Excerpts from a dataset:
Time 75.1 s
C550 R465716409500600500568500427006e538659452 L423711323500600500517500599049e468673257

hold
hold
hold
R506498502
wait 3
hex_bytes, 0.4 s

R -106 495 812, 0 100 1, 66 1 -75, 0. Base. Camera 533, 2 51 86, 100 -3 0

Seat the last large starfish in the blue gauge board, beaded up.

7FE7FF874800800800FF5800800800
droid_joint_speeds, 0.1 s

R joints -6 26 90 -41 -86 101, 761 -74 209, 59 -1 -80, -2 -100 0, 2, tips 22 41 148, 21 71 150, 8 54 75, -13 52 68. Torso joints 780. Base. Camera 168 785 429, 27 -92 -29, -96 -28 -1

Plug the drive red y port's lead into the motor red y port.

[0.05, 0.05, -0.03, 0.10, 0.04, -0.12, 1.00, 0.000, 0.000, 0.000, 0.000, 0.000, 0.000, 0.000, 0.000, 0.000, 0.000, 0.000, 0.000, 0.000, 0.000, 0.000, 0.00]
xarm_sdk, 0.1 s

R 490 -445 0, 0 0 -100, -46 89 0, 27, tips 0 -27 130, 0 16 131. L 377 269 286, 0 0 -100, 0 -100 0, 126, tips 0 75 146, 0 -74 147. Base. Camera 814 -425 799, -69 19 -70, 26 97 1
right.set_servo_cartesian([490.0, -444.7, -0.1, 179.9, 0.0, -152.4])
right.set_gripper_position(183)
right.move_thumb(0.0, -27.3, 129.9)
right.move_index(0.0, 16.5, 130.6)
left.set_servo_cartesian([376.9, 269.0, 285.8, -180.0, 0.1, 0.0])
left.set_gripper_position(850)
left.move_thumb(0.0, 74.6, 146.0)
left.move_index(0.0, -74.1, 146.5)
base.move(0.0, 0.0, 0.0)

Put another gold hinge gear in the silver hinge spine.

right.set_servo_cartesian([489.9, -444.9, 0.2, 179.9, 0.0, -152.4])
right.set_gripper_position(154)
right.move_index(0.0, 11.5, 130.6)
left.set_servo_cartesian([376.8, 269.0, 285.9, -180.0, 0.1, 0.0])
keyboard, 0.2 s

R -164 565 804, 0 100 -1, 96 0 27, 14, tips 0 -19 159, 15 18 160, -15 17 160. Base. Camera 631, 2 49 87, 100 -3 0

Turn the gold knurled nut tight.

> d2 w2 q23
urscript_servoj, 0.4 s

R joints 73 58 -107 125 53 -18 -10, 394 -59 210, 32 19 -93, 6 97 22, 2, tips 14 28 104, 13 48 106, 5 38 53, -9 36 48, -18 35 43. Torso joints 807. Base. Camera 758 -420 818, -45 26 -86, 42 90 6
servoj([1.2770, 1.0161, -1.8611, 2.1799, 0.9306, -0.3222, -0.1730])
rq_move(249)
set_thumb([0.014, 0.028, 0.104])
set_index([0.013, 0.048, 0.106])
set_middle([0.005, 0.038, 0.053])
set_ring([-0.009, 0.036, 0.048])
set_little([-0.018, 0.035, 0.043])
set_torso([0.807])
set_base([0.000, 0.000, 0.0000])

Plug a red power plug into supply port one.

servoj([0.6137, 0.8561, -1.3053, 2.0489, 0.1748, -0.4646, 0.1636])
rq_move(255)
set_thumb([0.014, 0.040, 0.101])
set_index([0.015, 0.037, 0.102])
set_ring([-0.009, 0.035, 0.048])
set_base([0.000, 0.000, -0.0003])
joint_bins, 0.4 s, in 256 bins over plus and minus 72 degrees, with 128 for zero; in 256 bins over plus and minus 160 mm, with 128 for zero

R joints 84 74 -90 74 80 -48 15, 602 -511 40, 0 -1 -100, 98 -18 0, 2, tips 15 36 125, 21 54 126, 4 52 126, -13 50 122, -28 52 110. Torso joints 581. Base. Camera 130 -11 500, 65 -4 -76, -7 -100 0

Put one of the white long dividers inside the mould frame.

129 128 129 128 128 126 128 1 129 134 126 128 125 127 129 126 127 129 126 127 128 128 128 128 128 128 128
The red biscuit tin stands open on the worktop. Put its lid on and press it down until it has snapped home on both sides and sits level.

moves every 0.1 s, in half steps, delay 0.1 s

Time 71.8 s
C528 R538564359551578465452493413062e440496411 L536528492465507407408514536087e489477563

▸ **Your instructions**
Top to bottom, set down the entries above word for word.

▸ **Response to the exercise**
Time 75.1 s
C550 R465716409500600500568500427006e538659452 L423711323500600500517500599049e468673257

hold
hold
hold
R506498502
wait 3
hex_bytes, 0.4 s

R -106 495 812, 0 100 1, 66 1 -75, 0. Base. Camera 533, 2 51 86, 100 -3 0

Seat the last large starfish in the blue gauge board, beaded up.

7FE7FF874800800800FF5800800800
droid_joint_speeds, 0.1 s

R joints -6 26 90 -41 -86 101, 761 -74 209, 59 -1 -80, -2 -100 0, 2, tips 22 41 148, 21 71 150, 8 54 75, -13 52 68. Torso joints 780. Base. Camera 168 785 429, 27 -92 -29, -96 -28 -1

Plug the drive red y port's lead into the motor red y port.

[0.05, 0.05, -0.03, 0.10, 0.04, -0.12, 1.00, 0.000, 0.000, 0.000, 0.000, 0.000, 0.000, 0.000, 0.000, 0.000, 0.000, 0.000, 0.000, 0.000, 0.000, 0.000, 0.00]
xarm_sdk, 0.1 s

R 490 -445 0, 0 0 -100, -46 89 0, 27, tips 0 -27 130, 0 16 131. L 377 269 286, 0 0 -100, 0 -100 0, 126, tips 0 75 146, 0 -74 147. Base. Camera 814 -425 799, -69 19 -70, 26 97 1
right.set_servo_cartesian([490.0, -444.7, -0.1, 179.9, 0.0, -152.4])
right.set_gripper_position(183)
right.move_thumb(0.0, -27.3, 129.9)
right.move_index(0.0, 16.5, 130.6)
left.set_servo_cartesian([376.9, 269.0, 285.8, -180.0, 0.1, 0.0])
left.set_gripper_position(850)
left.move_thumb(0.0, 74.6, 146.0)
left.move_index(0.0, -74.1, 146.5)
base.move(0.0, 0.0, 0.0)

Put another gold hinge gear in the silver hinge spine.

right.set_servo_cartesian([489.9, -444.9, 0.2, 179.9, 0.0, -152.4])
right.set_gripper_position(154)
right.move_index(0.0, 11.5, 130.6)
left.set_servo_cartesian([376.8, 269.0, 285.9, -180.0, 0.1, 0.0])
keyboard, 0.2 s

R -164 565 804, 0 100 -1, 96 0 27, 14, tips 0 -19 159, 15 18 160, -15 17 160. Base. Camera 631, 2 49 87, 100 -3 0

Turn the gold knurled nut tight.

> d2 w2 q23
urscript_servoj, 0.4 s

R joints 73 58 -107 125 53 -18 -10, 394 -59 210, 32 19 -93, 6 97 22, 2, tips 14 28 104, 13 48 106, 5 38 53, -9 36 48, -18 35 43. Torso joints 807. Base. Camera 758 -420 818, -45 26 -86, 42 90 6
servoj([1.2770, 1.0161, -1.8611, 2.1799, 0.9306, -0.3222, -0.1730])
rq_move(249)
set_thumb([0.014, 0.028, 0.104])
set_index([0.013, 0.048, 0.106])
set_middle([0.005, 0.038, 0.053])
set_ring([-0.009, 0.036, 0.048])
set_little([-0.018, 0.035, 0.043])
set_torso([0.807])
set_base([0.000, 0.000, 0.0000])

Plug a red power plug into supply port one.

servoj([0.6137, 0.8561, -1.3053, 2.0489, 0.1748, -0.4646, 0.1636])
rq_move(255)
set_thumb([0.014, 0.040, 0.101])
set_index([0.015, 0.037, 0.102])
set_ring([-0.009, 0.035, 0.048])
set_base([0.000, 0.000, -0.0003])
joint_bins, 0.4 s, in 256 bins over plus and minus 72 degrees, with 128 for zero; in 256 bins over plus and minus 160 mm, with 128 for zero

R joints 84 74 -90 74 80 -48 15, 602 -511 40, 0 -1 -100, 98 -18 0, 2, tips 15 36 125, 21 54 126, 4 52 126, -13 50 122, -28 52 110. Torso joints 581. Base. Camera 130 -11 500, 65 -4 -76, -7 -100 0

Put one of the white long dividers inside the mould frame.

129 128 129 128 128 126 128 1 129 134 126 128 125 127 129 126 127 129 126 127 128 128 128 128 128 128 128
The red biscuit tin stands open on the worktop. Put its lid on and press it down until it has snapped home on both sides and sits level.

moves every 0.1 s, in half steps, delay 0.1 s

Time 71.8 s
C528 R538564359551578465452493413062e440496411 L536528492465507407408514536087e489477563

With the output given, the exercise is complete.